Joined: 13/11/2009(UTC)
Posts: 41

Hi Guys

You are all wide of the mark: until this is resolved we are going to repeatedly go from boom to bust.
Not to say this bust is not very very scary.

Most things have changed beyond recognition in the last 500 years!

The problem is that our system of accounting (double entry book=keeping) has not changed much since it was invented some 500 years ago. As such it is out of touch with reality.

Whether you are Greece, a bank or a Madoff it says give me a 1,000.000 to spend however I want to, and I will record that I owe it to you. I will also hold assets that equal what I owe you. You have no way of knowing what those assets are worth, you will just take my word that they are worth what I say they are.

Unfortunately human nature has also not changed in the last 500 years: The Prince is still as accurate today as when it was written.

So why are we surpised when we invite people to take money by dubious means which are virtually uncheckable they accept that invitation?

Jeremy Bosk
Posted: 06 September 2011 21:26:35(UTC)

Joined: 09/06/2010(UTC)
Posts: 1,316

Prof

Proper regulation needs international government, international policing, international co-operation on a scale that is not likely to be achieved this century or the next.

Comparing investment banks to casinos is very unfair on the casinos that generally manage to make staedy profits year after year and decade after decade!

jeff lampert

I partly agree about accounting but protest that most problems are with regulatory assumptions that try to force real life complexity into fictional straitjackets. For example: pension funds are told that they must invest in safe government securities and avoid risky company shares. You take the Greek Government Debt and I will keep the shares in IBM and Microsoft. Thank you very much.

"Whether you are Greece, a bank or a Madoff it says give me a 1,000.000 to spend however I want to, and I will record that I owe it to you. I will also hold assets that equal what I owe you. You have no way of knowing what those assets are worth, you will just take my word that they are worth what I say they are". Really?

Firstly on a secured loan the bank not only takes a charge but employs an independent valuer to check whatever you say. If you do not believe this, then I have a bridge for sale in Brooklyn!

Second on an unsecured loan the bank does a credit check and ensures that you are who you say you are, earn what you say you do, live where you say you do... in short whether you can pay back the loan.

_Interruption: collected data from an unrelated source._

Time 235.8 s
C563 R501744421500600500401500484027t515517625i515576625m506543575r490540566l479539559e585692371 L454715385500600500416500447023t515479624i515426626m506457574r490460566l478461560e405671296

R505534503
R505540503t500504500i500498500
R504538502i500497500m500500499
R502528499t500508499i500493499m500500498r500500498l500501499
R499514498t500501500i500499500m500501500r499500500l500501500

As a matter of interest, why do you associate double entry bookkeeping with Niccolo Machiavelli? The monk who wrote the first surviving treatise on the subject and Machiavelli were both Florentines and their lives overlapped but so does mine with that of Winston Churchill. So what?

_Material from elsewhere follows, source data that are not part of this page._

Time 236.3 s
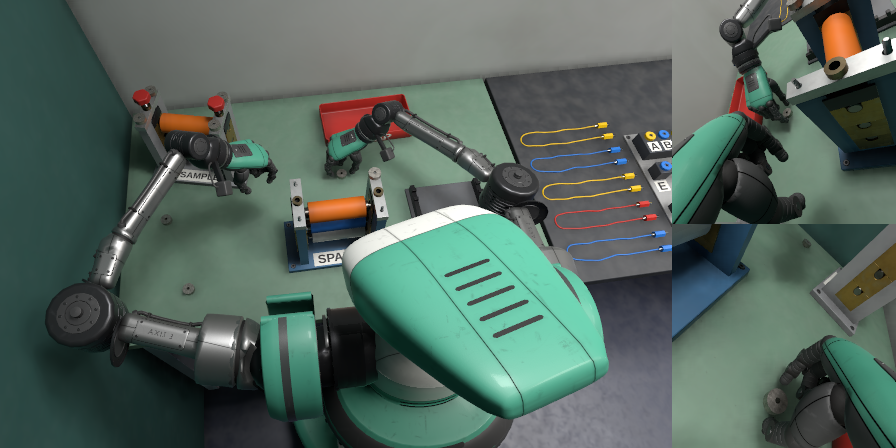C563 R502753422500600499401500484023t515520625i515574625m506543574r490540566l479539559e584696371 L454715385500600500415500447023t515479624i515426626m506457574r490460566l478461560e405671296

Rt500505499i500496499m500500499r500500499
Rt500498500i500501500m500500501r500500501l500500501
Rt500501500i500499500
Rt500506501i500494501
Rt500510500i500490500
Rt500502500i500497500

The Prince is very melodramatic but The Republic is a better indication of how Machiavelli thought we should govern ourselves.

jeff lampert
Posted: 06 September 2011 21:43:57(UTC)

Joined: 13/11/2009(UTC)
Posts: 41

Jeremy

Firstly on a secured loan the bank not only takes a charge but employs an independent valuer to check whatever you say. If you do not believe this, then I have a bridge for sale in Brooklyn!

How about I swap you for the odd few thousand (sub-prime) houses, a couple of (unlived in) new villages in Spain, or if you would prefer Ireland?

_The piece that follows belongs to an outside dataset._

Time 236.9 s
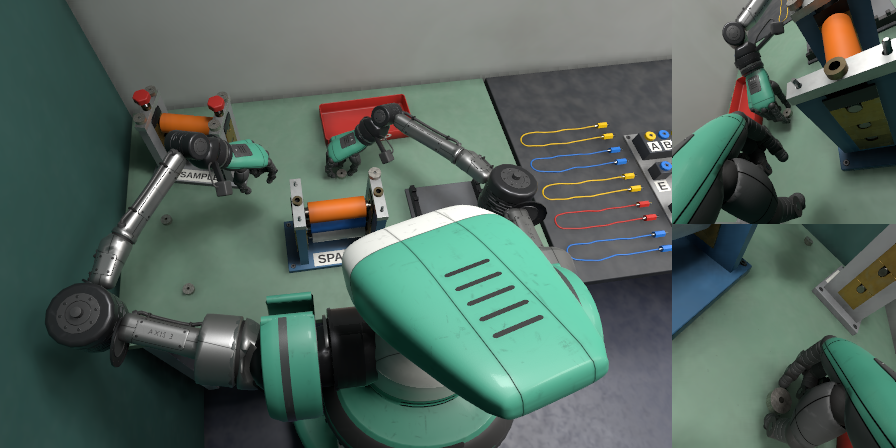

Your Brooklyn Bridge is actually worth MORE!
I am not going to have to pay anything to have the land flattened!
Moylando
Posted: 06 September 2011 21:53:47(UTC)

Joined: 08/09/2010(UTC)
Posts: 28

You will have to forgive my flight to a rather more philosophical view of the condition of this country than the economic slants employed elsewhere in this column.
This country and other western economies have weakened and not strengthened by trade globalisation. How do you deal with weakness? You can support weakness but support won't make anything stronger. We need catharsis.
Rather like my garden. At the end of the summer now buffeted by inclement weather with the days of sunlight getting shorter no amount of watering or fertilising is going to bring its summer glory back. It needs to be prepared for a harsh winter. Dead wood needs to be removed. Some plants need to be ripped out. Some protected. Serious pruning needs to be undertaken. Spring bulbs need to be planted. Insects and bugs have to be frozen dead. For these terms you could delete and insert any number of current institutions. We live in a capitalist system and rather like the seasons and the weather we need the capitalist system to do its work . In the long run politicians can do as little to alter the market as they can do to control the weather. Let what needs to happen - a readjustment to a lower standing of living for a while - happen. Its not what happens it is how we deal with it that matters for the future.
The issue with our country is not so much economic as cultural and behavioural. There needs to be a purging process. There is no point in trying to preserve the status quo. If we had the strength as a people to get through this process without too much social unrest, without blaming and penalising both those that make wealth and those that will need help we could restore ourselves.
And we must stop looking backwards. I don't completely subscribe to Henry Ford when he said " history is bunk" but he had a point.
I certainly don't go along with those who have re-quoted " those who don't remember the past are doomed to repeat it. Doomed! As Matthew Arnold wrote - history is " a huge Mississippi of false hood" Even if we could all agree on what actually happened there is so much vested interest in arguing what caused it to happen or what the consequences are or were of what happened that history may be a good read but as a means of forecasting it is "doomed "
I rather like Henry Ford's other quote ' the only history worth a tinkers damn is the history we made today"
Jeremy Bosk
Posted: 06 September 2011 23:14:53(UTC)

Joined: 09/06/2010(UTC)
Posts: 1,316

jeff lampert

The houses were not sub prime, the borrowers were. The borrowers frequently lied about their ability to repay with the active collusion of American realtors and mortgage brokers, sometimes working for the Mafia. There is a limit to what bankers can do to protect themselves from large scale fraud co-ordinated by gangsters. Additionally, government authorities forbade lenders to use normal commercial judgement. The politicians are more to blame than the lenders.

Moylando

Factual references please for your second paragraph.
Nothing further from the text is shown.